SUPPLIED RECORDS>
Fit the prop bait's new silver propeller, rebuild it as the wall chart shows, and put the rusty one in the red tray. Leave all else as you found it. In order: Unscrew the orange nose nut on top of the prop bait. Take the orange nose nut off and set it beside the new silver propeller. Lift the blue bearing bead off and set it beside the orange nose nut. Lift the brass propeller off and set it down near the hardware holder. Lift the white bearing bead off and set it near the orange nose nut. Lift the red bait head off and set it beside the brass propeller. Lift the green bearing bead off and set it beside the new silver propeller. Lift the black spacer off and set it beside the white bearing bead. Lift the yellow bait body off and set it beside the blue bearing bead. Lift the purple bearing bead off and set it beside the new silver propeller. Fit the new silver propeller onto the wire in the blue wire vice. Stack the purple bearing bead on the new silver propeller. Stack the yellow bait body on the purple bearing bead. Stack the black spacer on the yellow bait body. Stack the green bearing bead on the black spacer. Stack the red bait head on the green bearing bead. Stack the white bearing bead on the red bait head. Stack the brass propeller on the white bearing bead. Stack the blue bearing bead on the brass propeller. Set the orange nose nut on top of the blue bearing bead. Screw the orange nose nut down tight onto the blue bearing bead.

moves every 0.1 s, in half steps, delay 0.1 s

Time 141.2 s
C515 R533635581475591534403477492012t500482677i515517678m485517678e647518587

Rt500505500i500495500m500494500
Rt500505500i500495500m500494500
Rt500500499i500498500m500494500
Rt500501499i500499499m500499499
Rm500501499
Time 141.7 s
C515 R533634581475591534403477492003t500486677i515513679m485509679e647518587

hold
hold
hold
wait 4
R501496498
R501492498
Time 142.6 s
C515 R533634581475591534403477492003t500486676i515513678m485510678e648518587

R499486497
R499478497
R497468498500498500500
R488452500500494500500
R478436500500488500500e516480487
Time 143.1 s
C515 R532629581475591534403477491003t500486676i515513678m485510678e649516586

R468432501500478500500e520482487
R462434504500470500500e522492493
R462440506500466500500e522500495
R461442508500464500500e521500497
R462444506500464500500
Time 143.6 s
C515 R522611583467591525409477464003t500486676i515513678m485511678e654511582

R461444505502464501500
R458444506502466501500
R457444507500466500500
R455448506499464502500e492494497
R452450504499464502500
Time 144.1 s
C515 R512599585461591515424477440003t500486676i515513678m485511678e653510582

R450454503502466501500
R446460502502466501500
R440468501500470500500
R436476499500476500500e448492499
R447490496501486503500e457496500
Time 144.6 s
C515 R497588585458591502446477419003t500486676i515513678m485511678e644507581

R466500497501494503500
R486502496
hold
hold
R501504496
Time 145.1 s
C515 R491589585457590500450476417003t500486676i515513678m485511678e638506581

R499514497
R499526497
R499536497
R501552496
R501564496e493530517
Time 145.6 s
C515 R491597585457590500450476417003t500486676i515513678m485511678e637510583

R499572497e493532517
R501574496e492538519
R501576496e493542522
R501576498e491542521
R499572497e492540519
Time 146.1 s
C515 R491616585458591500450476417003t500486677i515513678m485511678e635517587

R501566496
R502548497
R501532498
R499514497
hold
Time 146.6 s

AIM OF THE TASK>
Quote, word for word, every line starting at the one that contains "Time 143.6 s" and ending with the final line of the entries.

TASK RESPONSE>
Time 143.6 s
C515 R522611583467591525409477464003t500486676i515513678m485511678e654511582

R461444505502464501500
R458444506502466501500
R457444507500466500500
R455448506499464502500e492494497
R452450504499464502500
Time 144.1 s
C515 R512599585461591515424477440003t500486676i515513678m485511678e653510582

R450454503502466501500
R446460502502466501500
R440468501500470500500
R436476499500476500500e448492499
R447490496501486503500e457496500
Time 144.6 s
C515 R497588585458591502446477419003t500486676i515513678m485511678e644507581

R466500497501494503500
R486502496
hold
hold
R501504496
Time 145.1 s
C515 R491589585457590500450476417003t500486676i515513678m485511678e638506581

R499514497
R499526497
R499536497
R501552496
R501564496e493530517
Time 145.6 s
C515 R491597585457590500450476417003t500486676i515513678m485511678e637510583

R499572497e493532517
R501574496e492538519
R501576496e493542522
R501576498e491542521
R499572497e492540519
Time 146.1 s
C515 R491616585458591500450476417003t500486677i515513678m485511678e635517587

R501566496
R502548497
R501532498
R499514497
hold
Time 146.6 s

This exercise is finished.